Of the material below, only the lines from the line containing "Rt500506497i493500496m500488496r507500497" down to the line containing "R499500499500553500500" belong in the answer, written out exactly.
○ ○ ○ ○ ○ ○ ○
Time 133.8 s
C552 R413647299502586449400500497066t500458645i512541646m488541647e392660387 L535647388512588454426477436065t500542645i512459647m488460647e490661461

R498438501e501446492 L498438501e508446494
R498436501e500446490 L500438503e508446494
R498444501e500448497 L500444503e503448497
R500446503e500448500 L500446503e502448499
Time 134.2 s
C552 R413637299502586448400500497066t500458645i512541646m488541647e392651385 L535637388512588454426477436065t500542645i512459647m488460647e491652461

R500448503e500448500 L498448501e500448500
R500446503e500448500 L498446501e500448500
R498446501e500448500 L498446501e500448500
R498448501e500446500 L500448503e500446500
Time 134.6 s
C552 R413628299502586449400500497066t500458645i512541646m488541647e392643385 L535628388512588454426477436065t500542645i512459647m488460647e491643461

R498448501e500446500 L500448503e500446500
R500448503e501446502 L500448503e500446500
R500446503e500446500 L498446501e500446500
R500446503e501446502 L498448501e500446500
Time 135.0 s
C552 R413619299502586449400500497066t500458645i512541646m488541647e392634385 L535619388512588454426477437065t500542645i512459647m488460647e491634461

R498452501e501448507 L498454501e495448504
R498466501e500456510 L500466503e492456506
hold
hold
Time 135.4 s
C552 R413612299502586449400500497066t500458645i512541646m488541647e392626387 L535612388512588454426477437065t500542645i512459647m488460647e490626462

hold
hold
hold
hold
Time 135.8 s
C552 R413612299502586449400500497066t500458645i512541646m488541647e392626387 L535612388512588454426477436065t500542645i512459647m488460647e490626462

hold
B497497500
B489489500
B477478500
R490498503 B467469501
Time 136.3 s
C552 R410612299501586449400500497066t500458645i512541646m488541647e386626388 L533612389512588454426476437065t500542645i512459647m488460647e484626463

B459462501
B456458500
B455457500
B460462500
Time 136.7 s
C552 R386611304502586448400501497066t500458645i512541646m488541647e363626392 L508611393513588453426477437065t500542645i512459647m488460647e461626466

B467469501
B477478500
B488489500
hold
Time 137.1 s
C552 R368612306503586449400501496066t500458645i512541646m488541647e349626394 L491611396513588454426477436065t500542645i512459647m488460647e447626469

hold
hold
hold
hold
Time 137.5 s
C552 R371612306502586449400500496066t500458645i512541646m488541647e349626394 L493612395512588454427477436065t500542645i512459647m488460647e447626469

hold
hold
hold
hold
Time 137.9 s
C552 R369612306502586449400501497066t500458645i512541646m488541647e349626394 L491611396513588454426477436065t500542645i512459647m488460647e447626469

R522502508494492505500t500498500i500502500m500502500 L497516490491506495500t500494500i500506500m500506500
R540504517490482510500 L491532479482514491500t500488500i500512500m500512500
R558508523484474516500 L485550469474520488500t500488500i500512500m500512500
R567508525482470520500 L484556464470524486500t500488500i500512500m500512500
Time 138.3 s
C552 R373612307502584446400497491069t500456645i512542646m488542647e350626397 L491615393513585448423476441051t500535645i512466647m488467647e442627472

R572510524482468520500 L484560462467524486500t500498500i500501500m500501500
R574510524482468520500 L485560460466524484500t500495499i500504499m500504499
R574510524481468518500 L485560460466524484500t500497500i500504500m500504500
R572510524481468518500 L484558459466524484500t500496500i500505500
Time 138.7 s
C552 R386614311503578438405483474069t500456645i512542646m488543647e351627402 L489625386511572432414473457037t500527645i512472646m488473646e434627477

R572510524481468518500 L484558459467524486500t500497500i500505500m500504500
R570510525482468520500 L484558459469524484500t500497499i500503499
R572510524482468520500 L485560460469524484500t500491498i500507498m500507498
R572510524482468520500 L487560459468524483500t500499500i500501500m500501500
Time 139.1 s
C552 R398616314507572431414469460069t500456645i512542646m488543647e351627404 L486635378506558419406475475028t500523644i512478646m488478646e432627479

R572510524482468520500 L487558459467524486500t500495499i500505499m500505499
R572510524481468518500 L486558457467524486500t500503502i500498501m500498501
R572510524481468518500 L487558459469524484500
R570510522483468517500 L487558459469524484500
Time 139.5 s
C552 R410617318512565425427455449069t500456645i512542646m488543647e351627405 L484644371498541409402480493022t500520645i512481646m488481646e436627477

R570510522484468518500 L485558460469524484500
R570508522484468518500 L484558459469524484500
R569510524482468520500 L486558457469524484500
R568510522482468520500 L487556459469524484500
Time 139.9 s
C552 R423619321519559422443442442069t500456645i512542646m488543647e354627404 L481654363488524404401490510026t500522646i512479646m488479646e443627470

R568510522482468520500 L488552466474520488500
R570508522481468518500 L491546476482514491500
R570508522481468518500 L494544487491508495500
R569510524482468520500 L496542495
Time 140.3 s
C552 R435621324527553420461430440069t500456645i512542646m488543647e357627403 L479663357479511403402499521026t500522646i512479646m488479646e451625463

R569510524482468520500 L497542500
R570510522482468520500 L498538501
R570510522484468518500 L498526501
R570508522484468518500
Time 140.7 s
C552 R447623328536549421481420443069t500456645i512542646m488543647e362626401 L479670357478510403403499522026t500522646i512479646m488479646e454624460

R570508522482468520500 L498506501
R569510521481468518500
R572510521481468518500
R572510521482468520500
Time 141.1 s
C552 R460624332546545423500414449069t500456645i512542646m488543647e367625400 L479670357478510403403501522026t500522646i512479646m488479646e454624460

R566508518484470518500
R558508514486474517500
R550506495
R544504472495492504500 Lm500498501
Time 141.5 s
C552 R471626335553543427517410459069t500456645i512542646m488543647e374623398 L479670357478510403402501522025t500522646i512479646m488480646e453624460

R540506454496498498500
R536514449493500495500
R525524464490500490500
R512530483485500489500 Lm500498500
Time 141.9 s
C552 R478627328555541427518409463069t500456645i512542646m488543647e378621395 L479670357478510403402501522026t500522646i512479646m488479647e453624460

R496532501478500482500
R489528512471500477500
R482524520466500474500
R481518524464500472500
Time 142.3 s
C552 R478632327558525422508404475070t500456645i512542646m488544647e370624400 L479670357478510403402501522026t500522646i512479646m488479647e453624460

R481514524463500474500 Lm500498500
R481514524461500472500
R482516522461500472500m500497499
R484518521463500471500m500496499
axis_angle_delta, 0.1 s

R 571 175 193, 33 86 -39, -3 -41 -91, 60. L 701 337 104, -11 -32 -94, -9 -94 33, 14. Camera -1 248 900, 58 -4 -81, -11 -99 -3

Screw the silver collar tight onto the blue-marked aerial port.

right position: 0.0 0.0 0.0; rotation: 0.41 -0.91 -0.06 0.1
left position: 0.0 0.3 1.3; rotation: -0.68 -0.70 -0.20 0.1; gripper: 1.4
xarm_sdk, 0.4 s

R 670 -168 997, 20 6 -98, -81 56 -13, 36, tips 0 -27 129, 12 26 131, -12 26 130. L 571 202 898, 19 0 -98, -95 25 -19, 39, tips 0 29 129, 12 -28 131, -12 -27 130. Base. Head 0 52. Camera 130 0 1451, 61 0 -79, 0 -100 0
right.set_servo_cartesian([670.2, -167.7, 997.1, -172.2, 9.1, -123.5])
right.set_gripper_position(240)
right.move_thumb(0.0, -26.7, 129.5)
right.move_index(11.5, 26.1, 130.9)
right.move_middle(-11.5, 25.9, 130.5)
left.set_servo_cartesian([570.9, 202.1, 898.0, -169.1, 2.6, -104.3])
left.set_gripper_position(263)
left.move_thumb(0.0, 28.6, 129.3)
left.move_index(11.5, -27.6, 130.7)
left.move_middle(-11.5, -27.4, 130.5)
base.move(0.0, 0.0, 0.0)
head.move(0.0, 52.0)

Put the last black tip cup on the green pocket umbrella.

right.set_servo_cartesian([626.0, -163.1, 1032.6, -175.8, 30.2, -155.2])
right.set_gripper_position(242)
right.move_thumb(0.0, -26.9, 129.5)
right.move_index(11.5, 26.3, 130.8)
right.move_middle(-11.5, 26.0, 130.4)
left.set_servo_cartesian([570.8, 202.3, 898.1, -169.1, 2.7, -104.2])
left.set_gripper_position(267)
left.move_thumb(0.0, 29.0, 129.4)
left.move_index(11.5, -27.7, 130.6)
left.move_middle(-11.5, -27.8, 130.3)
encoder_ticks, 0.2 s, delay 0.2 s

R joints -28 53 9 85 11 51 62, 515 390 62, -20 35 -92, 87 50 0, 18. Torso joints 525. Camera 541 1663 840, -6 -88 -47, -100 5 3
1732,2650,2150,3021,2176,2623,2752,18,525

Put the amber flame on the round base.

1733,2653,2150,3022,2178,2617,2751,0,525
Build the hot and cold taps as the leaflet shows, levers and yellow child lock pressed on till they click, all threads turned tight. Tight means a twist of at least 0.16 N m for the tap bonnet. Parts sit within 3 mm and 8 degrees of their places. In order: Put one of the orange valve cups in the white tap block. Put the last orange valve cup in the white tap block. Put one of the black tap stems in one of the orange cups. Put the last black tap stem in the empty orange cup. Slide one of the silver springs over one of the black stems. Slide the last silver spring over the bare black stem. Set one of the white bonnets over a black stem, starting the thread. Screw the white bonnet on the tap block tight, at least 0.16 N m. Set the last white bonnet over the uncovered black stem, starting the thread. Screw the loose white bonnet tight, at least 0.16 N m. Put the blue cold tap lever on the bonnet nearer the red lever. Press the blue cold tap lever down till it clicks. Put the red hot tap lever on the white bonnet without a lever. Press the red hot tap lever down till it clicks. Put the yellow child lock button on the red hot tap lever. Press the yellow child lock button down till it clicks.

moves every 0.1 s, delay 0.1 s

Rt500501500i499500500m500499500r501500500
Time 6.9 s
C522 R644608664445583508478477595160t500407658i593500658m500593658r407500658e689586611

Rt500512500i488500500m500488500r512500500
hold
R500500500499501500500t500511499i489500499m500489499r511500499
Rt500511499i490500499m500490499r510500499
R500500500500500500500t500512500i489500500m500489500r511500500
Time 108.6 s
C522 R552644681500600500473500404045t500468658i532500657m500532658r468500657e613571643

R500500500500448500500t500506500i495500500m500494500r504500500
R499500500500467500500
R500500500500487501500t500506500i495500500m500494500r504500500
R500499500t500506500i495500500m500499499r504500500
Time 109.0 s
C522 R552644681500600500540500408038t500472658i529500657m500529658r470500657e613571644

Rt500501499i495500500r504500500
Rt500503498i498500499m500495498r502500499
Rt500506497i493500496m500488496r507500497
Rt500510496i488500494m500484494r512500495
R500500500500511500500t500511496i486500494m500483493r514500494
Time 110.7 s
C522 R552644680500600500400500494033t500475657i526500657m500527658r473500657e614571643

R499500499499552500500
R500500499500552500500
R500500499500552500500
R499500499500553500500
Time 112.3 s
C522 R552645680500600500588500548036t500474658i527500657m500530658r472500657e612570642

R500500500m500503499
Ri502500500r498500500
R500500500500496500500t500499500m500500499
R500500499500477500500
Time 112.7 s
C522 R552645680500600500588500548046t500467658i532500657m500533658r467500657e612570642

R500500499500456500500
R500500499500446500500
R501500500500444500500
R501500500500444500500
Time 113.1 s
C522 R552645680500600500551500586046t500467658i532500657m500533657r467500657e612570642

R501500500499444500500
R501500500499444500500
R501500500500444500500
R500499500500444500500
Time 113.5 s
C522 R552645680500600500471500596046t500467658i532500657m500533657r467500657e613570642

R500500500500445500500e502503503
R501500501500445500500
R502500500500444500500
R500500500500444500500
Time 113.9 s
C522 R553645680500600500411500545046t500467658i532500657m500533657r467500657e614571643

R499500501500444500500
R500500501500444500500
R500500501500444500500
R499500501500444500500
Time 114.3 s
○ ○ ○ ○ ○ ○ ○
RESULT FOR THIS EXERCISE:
Rt500506497i493500496m500488496r507500497
Rt500510496i488500494m500484494r512500495
R500500500500511500500t500511496i486500494m500483493r514500494
Time 110.7 s
C522 R552644680500600500400500494033t500475657i526500657m500527658r473500657e614571643

R499500499499552500500
R500500499500552500500
R500500499500552500500
R499500499500553500500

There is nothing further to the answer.